The DUP is not alone in standing in the way, though it tends to be the major political blockage at present. The hostility to aspects of human rights and equality echoes (to varying degrees) other political parties, political positions and movements across these islands and elsewhere. There are plenty of human rights sceptics in British and Irish political life too. One of the historic, and continuing, challenges in Northern Ireland, however, is often persuading any unionist party to endorse an expansive human rights agenda. Always recall that the human rights legislation that applies now flows from the Good Friday Agreement but is secured by Westminster legislation. The changing dynamic within the Northern Ireland Assembly may provide opportunities in the time ahead (if that Assembly re-emerges). The risk is, however, that progress on rights and equality might well now be impeded at Westminster and in the Northern Ireland Assembly and Executive.

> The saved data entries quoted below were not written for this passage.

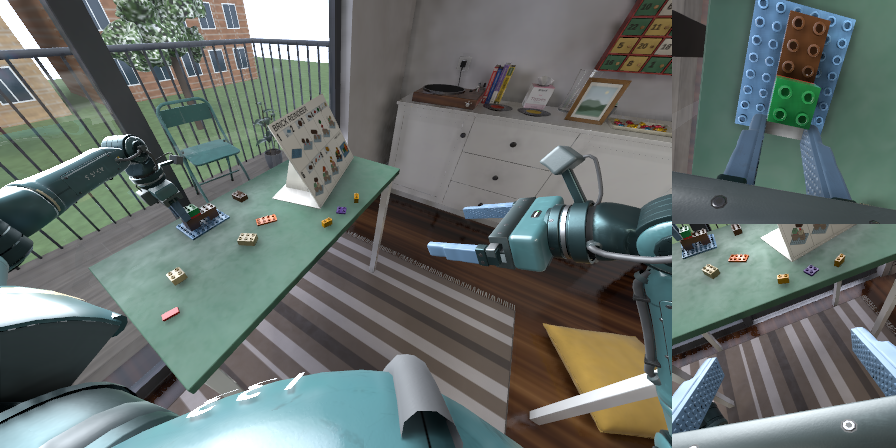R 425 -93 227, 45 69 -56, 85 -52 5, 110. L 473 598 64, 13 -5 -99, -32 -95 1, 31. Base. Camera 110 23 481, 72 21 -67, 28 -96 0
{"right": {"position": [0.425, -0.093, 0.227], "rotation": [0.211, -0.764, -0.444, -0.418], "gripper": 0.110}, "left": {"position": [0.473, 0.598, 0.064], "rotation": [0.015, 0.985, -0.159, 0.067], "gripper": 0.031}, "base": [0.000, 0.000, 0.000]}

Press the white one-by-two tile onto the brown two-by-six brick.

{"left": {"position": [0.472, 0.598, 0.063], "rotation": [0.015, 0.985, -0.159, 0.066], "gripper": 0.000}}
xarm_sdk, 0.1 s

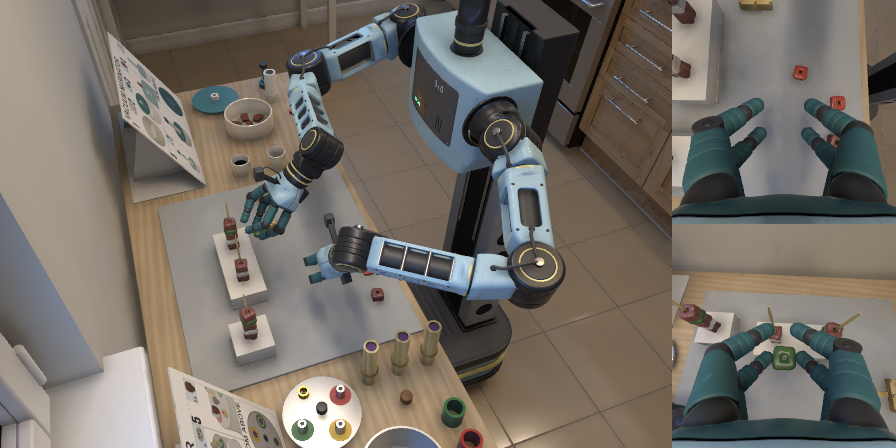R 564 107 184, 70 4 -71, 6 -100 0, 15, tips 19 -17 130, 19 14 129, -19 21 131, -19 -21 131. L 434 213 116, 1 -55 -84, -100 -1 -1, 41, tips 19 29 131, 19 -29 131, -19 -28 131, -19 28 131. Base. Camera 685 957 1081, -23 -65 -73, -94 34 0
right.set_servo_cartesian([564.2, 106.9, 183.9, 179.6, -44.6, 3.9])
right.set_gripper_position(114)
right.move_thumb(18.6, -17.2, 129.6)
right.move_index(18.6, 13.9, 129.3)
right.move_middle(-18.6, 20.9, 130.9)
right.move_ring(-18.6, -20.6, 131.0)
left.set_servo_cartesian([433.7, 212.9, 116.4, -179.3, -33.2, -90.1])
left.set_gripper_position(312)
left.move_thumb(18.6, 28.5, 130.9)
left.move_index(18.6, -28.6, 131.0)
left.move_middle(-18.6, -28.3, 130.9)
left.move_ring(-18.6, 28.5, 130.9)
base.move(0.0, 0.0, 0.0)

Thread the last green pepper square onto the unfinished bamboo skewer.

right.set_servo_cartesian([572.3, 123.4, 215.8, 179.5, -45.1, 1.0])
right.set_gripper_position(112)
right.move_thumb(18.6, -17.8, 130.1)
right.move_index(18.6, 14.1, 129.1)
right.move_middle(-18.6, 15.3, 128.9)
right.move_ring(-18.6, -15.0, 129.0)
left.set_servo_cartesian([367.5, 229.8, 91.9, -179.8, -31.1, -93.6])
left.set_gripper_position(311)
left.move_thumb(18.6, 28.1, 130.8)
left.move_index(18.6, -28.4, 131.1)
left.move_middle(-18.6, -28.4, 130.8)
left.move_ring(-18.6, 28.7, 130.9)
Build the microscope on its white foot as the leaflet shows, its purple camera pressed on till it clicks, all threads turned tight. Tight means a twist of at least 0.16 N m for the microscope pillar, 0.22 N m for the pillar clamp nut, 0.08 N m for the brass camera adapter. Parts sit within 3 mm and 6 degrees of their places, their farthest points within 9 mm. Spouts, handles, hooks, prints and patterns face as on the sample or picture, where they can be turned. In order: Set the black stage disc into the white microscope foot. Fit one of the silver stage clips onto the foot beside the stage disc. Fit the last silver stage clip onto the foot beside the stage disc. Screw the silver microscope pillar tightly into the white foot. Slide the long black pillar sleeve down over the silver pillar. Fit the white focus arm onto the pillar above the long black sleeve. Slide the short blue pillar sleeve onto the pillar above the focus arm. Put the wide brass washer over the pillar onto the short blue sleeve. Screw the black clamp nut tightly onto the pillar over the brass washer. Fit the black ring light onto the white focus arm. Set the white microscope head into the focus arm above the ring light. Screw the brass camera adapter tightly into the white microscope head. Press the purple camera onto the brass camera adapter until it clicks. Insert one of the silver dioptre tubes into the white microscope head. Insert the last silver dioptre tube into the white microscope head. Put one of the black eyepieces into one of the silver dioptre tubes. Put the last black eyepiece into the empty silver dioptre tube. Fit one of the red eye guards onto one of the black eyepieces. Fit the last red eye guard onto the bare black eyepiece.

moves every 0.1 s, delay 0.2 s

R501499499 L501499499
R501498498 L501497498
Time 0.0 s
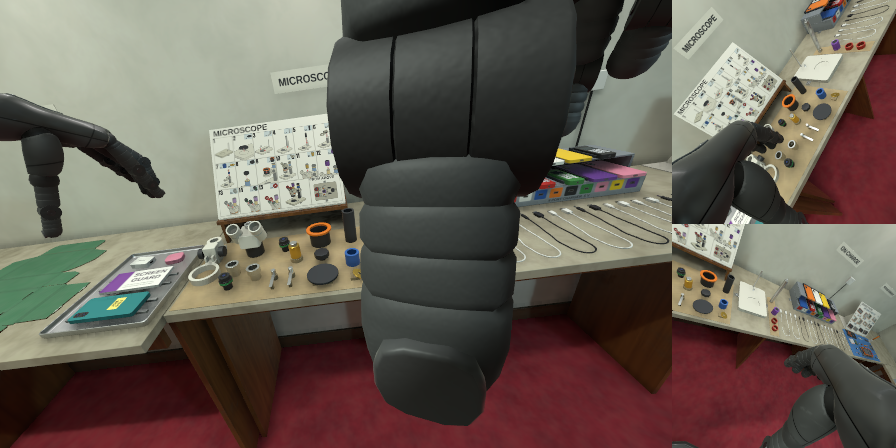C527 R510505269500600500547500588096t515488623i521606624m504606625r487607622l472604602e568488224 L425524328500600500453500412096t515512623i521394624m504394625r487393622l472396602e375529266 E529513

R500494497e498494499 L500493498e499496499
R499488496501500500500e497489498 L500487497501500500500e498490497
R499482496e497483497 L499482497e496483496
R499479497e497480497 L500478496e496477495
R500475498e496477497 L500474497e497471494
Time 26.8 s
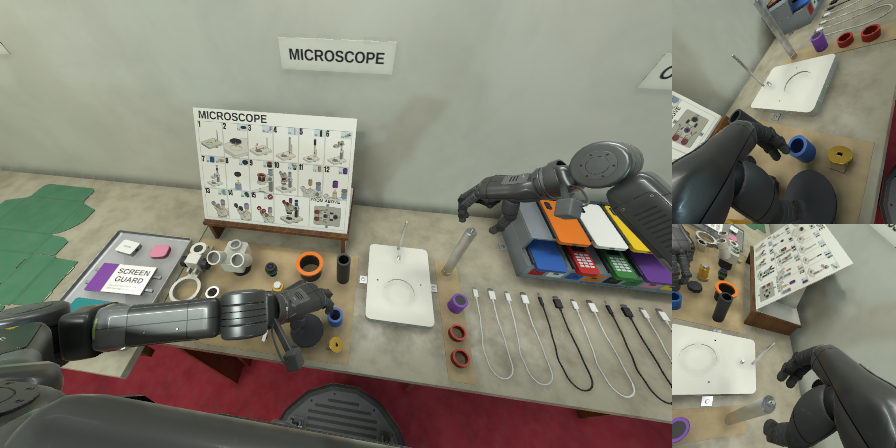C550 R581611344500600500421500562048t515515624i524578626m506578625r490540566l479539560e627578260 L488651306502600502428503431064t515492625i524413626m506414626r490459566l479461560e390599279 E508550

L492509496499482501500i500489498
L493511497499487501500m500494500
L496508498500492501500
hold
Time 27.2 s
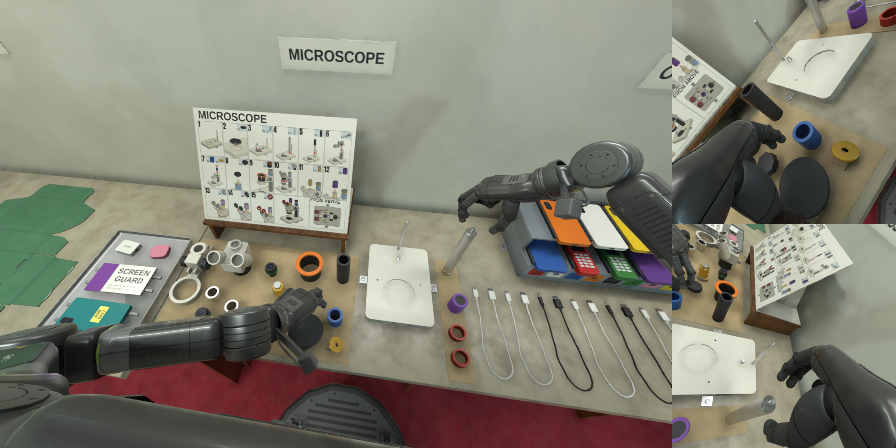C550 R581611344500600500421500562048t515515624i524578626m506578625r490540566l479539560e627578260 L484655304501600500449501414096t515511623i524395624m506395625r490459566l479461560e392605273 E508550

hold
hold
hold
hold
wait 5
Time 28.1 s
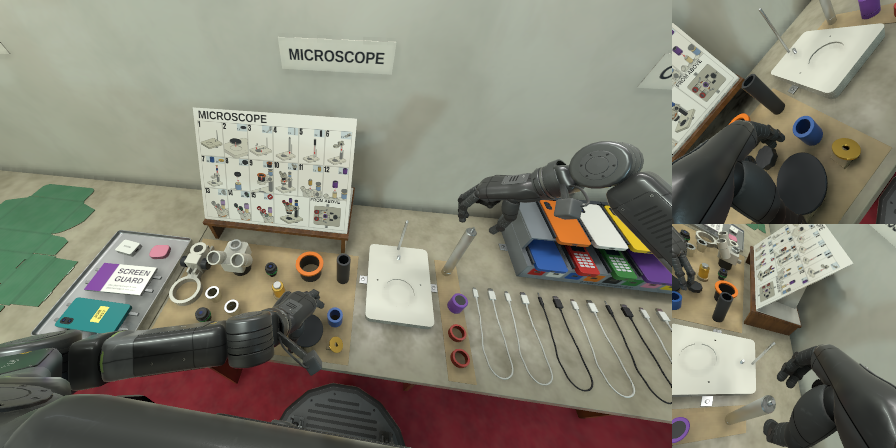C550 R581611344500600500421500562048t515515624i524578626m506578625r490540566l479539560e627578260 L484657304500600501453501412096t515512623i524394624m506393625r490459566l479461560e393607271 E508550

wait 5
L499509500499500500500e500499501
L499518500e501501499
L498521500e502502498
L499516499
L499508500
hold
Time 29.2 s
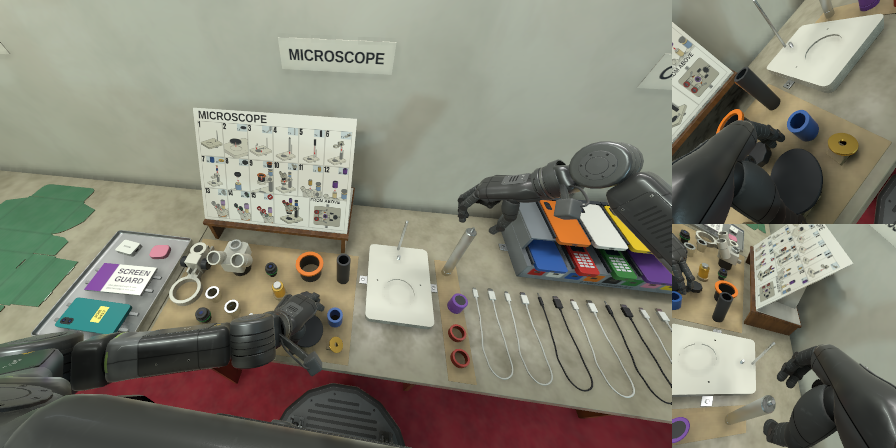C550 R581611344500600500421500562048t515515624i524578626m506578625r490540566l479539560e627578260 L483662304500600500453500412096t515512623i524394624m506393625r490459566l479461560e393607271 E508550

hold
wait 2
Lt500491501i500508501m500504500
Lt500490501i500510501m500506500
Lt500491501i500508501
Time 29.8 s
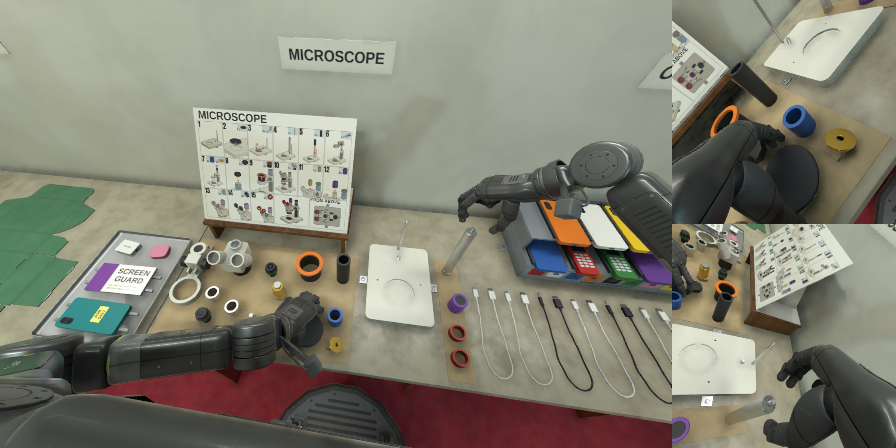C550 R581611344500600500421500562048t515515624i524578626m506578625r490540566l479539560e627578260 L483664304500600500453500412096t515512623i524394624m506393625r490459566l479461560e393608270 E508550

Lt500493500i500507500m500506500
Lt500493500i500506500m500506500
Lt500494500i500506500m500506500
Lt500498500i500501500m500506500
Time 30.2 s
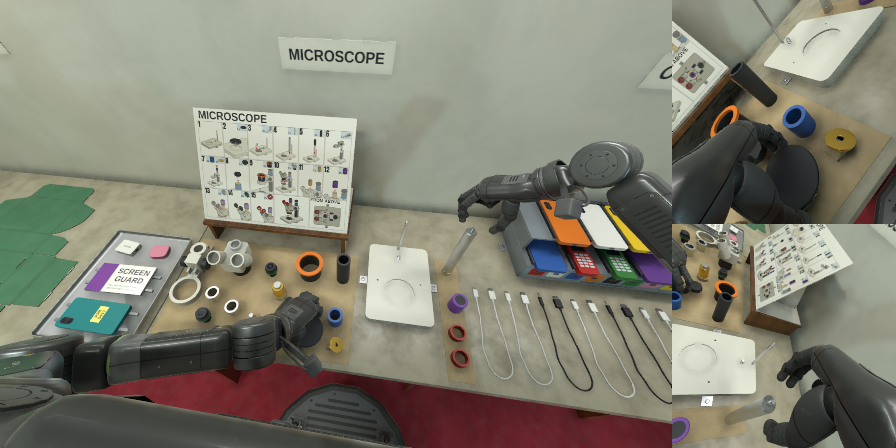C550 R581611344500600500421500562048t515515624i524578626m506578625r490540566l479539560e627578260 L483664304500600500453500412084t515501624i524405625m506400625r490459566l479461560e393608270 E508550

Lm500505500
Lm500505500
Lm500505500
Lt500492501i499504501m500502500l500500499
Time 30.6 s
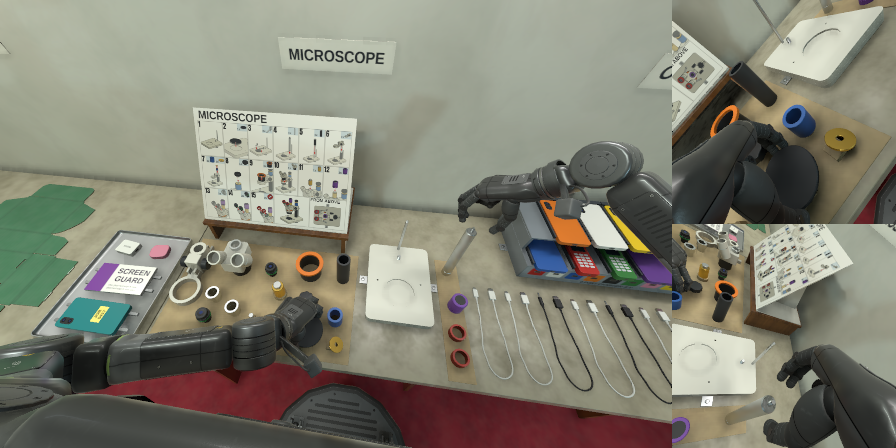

Third, there is a subtle form of disrespect that floats around Northern Ireland, and a hard one to explain. It is a limited narrative of good relations that occasionally wraps itself in the flag of reconciliation. How could anyone be against just getting on with everyone? The problem is that Northern Ireland’s version often comes with a logic of exclusion (relating to rights and equality). Those things cannot be named and are necessarily divisive, it tells us, and must be carefully airbrushed out (to keep everyone round the table). The result can be the worst forms of empty symbolism and the politics of vacuous gestures. In Northern Ireland we have become tired finding codes to capture this, but if you hear ‘lack of cross-party consensus’ on matters of rights and equality then it is usually (but not always) in play.
The election produced an intriguing outcome for Northern Ireland. Westminster can easily collude in the picture sketched above, either by neglect or by proactively propping up the politics that stands behind it. The worry is that a Conservative Party-DUP deal will feed this troubling dynamic, and the cost will be progress on human rights and equality. It is surely not a price worth paying?